” Né l’una né l’altra delle sorelle Grimes avrebbe avuto una vita felice, e a ripensarci si aveva sempre l’impressione che i guai fossero cominciati con il divorzio dei loro genitori. Era successo nel 1930, quando Sarah aveva nove anni ed Emily cinque. La madre, che incoraggiava le bambine a chiamarla «Pookie», le portò via da New York per andare ad abitare in una casa in affitto a Tenafly, nel New Jersey, dove pensava che le scuole fossero migliori e dove sperava di avviare una propria carriera nel mercato immobiliare suburbano. La cosa non funzionò – dei suoi progetti per l’indipendenza, quelli che avrebbero funzionato sarebbero stati pochissimi – e lasciarono Tenafly dopo due anni, ma per le bambine quello fu un periodo memorabile.

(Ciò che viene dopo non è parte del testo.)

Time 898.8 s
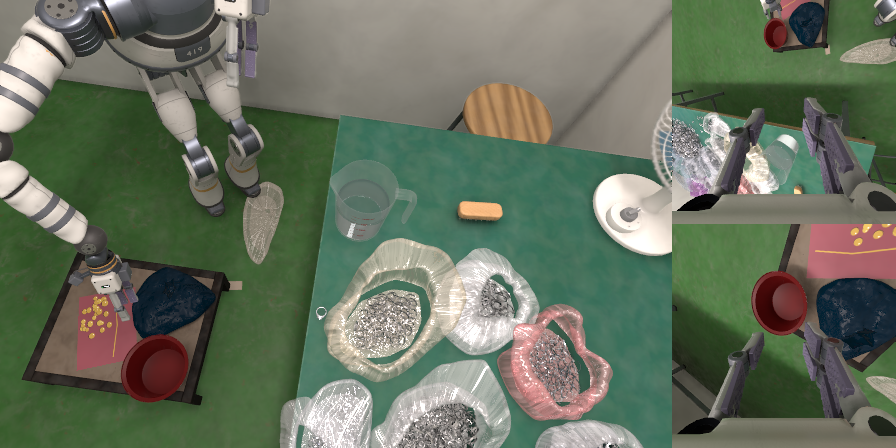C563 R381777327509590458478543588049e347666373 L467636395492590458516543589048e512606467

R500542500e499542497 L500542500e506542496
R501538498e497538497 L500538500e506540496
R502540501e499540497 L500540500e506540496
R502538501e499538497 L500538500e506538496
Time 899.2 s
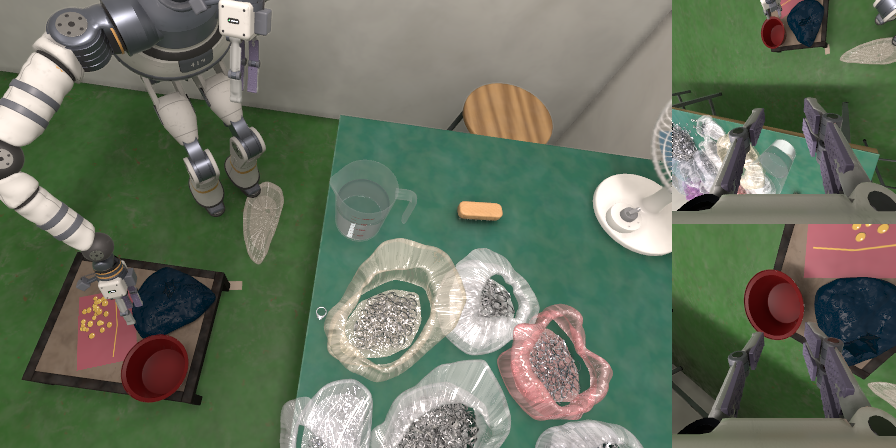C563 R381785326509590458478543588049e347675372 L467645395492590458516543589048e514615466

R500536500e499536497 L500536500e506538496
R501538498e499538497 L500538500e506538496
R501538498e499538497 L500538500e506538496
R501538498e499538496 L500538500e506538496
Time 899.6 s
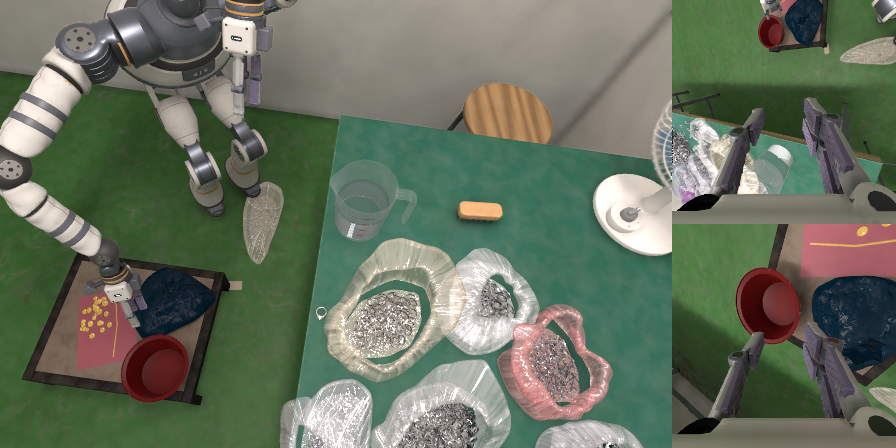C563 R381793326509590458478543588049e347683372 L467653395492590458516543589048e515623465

«Vostro padre non viene mai a casa?», chiedevano gli altri bambini, ed era sempre Sarah a farsi avanti per spiegare che cos’era un divorzio. ”

Minimum fax annuncia la pubblicazione del romanzo, dopo quella di Revolutionary Road, Disturbo della quiete pubblica e la raccolta di racconti Undici solitudini; ma mentre questi erano già usciti in Italia negli anni ’60 e ’70 (poco dopo la pubblicazione negli States), The Easter Parade appare per la prima volta. E Minimum fax promette la pubblicazione di tutta l’opera di Yates.

Uscito nel 1976 il romanzo ottiene un buon successo di critica, ma le vendite sono poche, sorte comune a tutte le opere di Yates. Ci sono voluti otto anni dal 1961 (Revolutionary Road) al 1969 per l’uscita del secondo romanzo ( A Special Providence)  e ancora cinque anni per  Disturbing the Peace (1975). Richard Yates ha cinquanta anni ed è già da tempo un accanito bevitore e fumatore, soffre di depressione e risente di una tormentata vicenda coniugale.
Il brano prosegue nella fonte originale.